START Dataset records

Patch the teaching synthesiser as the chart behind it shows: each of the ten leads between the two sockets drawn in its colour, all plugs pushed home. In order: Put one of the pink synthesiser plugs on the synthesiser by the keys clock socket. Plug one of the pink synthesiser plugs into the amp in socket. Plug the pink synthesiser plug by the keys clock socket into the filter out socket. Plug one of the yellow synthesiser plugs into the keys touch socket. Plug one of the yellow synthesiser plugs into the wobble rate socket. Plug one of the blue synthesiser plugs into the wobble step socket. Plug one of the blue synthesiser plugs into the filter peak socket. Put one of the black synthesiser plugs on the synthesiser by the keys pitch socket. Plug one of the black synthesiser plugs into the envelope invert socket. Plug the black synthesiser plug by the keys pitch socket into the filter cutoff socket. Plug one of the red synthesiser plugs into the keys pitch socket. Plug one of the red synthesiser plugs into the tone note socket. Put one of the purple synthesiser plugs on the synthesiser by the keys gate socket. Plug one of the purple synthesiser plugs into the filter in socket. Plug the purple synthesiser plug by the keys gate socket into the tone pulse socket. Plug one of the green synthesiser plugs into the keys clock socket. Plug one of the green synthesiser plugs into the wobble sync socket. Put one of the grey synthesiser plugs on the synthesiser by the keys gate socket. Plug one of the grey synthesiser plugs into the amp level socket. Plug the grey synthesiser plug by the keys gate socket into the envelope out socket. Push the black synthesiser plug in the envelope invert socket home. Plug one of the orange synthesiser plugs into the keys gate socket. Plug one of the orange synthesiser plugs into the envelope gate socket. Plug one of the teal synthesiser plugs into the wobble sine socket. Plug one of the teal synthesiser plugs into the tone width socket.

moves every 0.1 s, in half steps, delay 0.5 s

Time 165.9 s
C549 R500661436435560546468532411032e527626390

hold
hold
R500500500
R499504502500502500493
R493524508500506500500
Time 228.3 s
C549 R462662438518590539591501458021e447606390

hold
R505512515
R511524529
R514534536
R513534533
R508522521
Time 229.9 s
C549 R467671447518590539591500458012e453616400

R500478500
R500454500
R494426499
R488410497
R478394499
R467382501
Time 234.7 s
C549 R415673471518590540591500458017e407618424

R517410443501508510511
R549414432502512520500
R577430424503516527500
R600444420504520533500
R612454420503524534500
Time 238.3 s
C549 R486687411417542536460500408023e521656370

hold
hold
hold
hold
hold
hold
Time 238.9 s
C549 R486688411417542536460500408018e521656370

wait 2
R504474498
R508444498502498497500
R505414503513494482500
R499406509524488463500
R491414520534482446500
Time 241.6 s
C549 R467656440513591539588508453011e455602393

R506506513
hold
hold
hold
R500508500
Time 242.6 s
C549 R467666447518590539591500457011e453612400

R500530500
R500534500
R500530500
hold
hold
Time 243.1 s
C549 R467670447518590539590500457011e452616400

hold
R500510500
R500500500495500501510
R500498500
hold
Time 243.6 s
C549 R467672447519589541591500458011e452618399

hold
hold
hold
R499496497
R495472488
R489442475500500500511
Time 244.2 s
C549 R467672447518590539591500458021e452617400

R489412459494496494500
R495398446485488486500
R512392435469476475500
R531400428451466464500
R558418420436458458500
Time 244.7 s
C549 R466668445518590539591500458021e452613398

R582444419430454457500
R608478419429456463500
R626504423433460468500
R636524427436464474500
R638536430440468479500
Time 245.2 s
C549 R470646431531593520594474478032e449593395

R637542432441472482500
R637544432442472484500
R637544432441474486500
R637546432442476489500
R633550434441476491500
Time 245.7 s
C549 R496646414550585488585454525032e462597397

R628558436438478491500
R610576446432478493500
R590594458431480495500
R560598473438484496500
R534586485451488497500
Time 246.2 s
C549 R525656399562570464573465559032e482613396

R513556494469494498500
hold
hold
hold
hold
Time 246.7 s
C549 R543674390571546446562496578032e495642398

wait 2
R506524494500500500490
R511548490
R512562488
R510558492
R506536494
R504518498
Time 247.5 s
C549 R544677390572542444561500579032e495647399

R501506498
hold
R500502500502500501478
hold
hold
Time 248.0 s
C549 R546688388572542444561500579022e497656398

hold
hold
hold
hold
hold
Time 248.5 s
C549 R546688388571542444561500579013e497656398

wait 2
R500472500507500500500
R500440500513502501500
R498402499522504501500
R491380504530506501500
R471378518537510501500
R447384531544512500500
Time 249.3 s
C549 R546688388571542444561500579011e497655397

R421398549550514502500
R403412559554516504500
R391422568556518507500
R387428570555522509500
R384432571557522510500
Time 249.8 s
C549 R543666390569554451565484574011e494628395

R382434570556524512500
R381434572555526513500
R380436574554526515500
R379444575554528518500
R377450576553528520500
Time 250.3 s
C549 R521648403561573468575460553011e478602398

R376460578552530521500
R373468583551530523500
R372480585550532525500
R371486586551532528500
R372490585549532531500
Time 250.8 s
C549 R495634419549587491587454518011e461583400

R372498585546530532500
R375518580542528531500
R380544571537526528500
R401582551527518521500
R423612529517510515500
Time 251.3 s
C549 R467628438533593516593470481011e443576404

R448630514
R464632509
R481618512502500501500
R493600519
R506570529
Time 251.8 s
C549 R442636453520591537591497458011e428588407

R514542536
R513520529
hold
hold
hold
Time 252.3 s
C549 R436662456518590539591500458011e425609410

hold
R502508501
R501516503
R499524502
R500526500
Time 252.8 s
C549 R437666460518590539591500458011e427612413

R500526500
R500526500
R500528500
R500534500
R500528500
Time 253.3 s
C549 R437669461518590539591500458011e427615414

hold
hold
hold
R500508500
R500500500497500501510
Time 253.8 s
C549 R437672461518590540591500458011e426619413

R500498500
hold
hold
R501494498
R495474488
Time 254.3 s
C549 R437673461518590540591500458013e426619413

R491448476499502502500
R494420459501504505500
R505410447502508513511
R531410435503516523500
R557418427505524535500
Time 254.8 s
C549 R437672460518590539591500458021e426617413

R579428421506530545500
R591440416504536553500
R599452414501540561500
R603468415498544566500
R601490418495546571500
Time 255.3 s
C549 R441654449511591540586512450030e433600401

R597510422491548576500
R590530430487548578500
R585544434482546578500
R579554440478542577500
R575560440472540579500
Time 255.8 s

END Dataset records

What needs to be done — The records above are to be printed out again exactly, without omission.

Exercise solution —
Patch the teaching synthesiser as the chart behind it shows: each of the ten leads between the two sockets drawn in its colour, all plugs pushed home. In order: Put one of the pink synthesiser plugs on the synthesiser by the keys clock socket. Plug one of the pink synthesiser plugs into the amp in socket. Plug the pink synthesiser plug by the keys clock socket into the filter out socket. Plug one of the yellow synthesiser plugs into the keys touch socket. Plug one of the yellow synthesiser plugs into the wobble rate socket. Plug one of the blue synthesiser plugs into the wobble step socket. Plug one of the blue synthesiser plugs into the filter peak socket. Put one of the black synthesiser plugs on the synthesiser by the keys pitch socket. Plug one of the black synthesiser plugs into the envelope invert socket. Plug the black synthesiser plug by the keys pitch socket into the filter cutoff socket. Plug one of the red synthesiser plugs into the keys pitch socket. Plug one of the red synthesiser plugs into the tone note socket. Put one of the purple synthesiser plugs on the synthesiser by the keys gate socket. Plug one of the purple synthesiser plugs into the filter in socket. Plug the purple synthesiser plug by the keys gate socket into the tone pulse socket. Plug one of the green synthesiser plugs into the keys clock socket. Plug one of the green synthesiser plugs into the wobble sync socket. Put one of the grey synthesiser plugs on the synthesiser by the keys gate socket. Plug one of the grey synthesiser plugs into the amp level socket. Plug the grey synthesiser plug by the keys gate socket into the envelope out socket. Push the black synthesiser plug in the envelope invert socket home. Plug one of the orange synthesiser plugs into the keys gate socket. Plug one of the orange synthesiser plugs into the envelope gate socket. Plug one of the teal synthesiser plugs into the wobble sine socket. Plug one of the teal synthesiser plugs into the tone width socket.

moves every 0.1 s, in half steps, delay 0.5 s

Time 165.9 s
C549 R500661436435560546468532411032e527626390

hold
hold
R500500500
R499504502500502500493
R493524508500506500500
Time 228.3 s
C549 R462662438518590539591501458021e447606390

hold
R505512515
R511524529
R514534536
R513534533
R508522521
Time 229.9 s
C549 R467671447518590539591500458012e453616400

R500478500
R500454500
R494426499
R488410497
R478394499
R467382501
Time 234.7 s
C549 R415673471518590540591500458017e407618424

R517410443501508510511
R549414432502512520500
R577430424503516527500
R600444420504520533500
R612454420503524534500
Time 238.3 s
C549 R486687411417542536460500408023e521656370

hold
hold
hold
hold
hold
hold
Time 238.9 s
C549 R486688411417542536460500408018e521656370

wait 2
R504474498
R508444498502498497500
R505414503513494482500
R499406509524488463500
R491414520534482446500
Time 241.6 s
C549 R467656440513591539588508453011e455602393

R506506513
hold
hold
hold
R500508500
Time 242.6 s
C549 R467666447518590539591500457011e453612400

R500530500
R500534500
R500530500
hold
hold
Time 243.1 s
C549 R467670447518590539590500457011e452616400

hold
R500510500
R500500500495500501510
R500498500
hold
Time 243.6 s
C549 R467672447519589541591500458011e452618399

hold
hold
hold
R499496497
R495472488
R489442475500500500511
Time 244.2 s
C549 R467672447518590539591500458021e452617400

R489412459494496494500
R495398446485488486500
R512392435469476475500
R531400428451466464500
R558418420436458458500
Time 244.7 s
C549 R466668445518590539591500458021e452613398

R582444419430454457500
R608478419429456463500
R626504423433460468500
R636524427436464474500
R638536430440468479500
Time 245.2 s
C549 R470646431531593520594474478032e449593395

R637542432441472482500
R637544432442472484500
R637544432441474486500
R637546432442476489500
R633550434441476491500
Time 245.7 s
C549 R496646414550585488585454525032e462597397

R628558436438478491500
R610576446432478493500
R590594458431480495500
R560598473438484496500
R534586485451488497500
Time 246.2 s
C549 R525656399562570464573465559032e482613396

R513556494469494498500
hold
hold
hold
hold
Time 246.7 s
C549 R543674390571546446562496578032e495642398

wait 2
R506524494500500500490
R511548490
R512562488
R510558492
R506536494
R504518498
Time 247.5 s
C549 R544677390572542444561500579032e495647399

R501506498
hold
R500502500502500501478
hold
hold
Time 248.0 s
C549 R546688388572542444561500579022e497656398

hold
hold
hold
hold
hold
Time 248.5 s
C549 R546688388571542444561500579013e497656398

wait 2
R500472500507500500500
R500440500513502501500
R498402499522504501500
R491380504530506501500
R471378518537510501500
R447384531544512500500
Time 249.3 s
C549 R546688388571542444561500579011e497655397

R421398549550514502500
R403412559554516504500
R391422568556518507500
R387428570555522509500
R384432571557522510500
Time 249.8 s
C549 R543666390569554451565484574011e494628395

R382434570556524512500
R381434572555526513500
R380436574554526515500
R379444575554528518500
R377450576553528520500
Time 250.3 s
C549 R521648403561573468575460553011e478602398

R376460578552530521500
R373468583551530523500
R372480585550532525500
R371486586551532528500
R372490585549532531500
Time 250.8 s
C549 R495634419549587491587454518011e461583400

R372498585546530532500
R375518580542528531500
R380544571537526528500
R401582551527518521500
R423612529517510515500
Time 251.3 s
C549 R467628438533593516593470481011e443576404

R448630514
R464632509
R481618512502500501500
R493600519
R506570529
Time 251.8 s
C549 R442636453520591537591497458011e428588407

R514542536
R513520529
hold
hold
hold
Time 252.3 s
C549 R436662456518590539591500458011e425609410

hold
R502508501
R501516503
R499524502
R500526500
Time 252.8 s
C549 R437666460518590539591500458011e427612413

R500526500
R500526500
R500528500
R500534500
R500528500
Time 253.3 s
C549 R437669461518590539591500458011e427615414

hold
hold
hold
R500508500
R500500500497500501510
Time 253.8 s
C549 R437672461518590540591500458011e426619413

R500498500
hold
hold
R501494498
R495474488
Time 254.3 s
C549 R437673461518590540591500458013e426619413

R491448476499502502500
R494420459501504505500
R505410447502508513511
R531410435503516523500
R557418427505524535500
Time 254.8 s
C549 R437672460518590539591500458021e426617413

R579428421506530545500
R591440416504536553500
R599452414501540561500
R603468415498544566500
R601490418495546571500
Time 255.3 s
C549 R441654449511591540586512450030e433600401

R597510422491548576500
R590530430487548578500
R585544434482546578500
R579554440478542577500
R575560440472540579500
Time 255.8 s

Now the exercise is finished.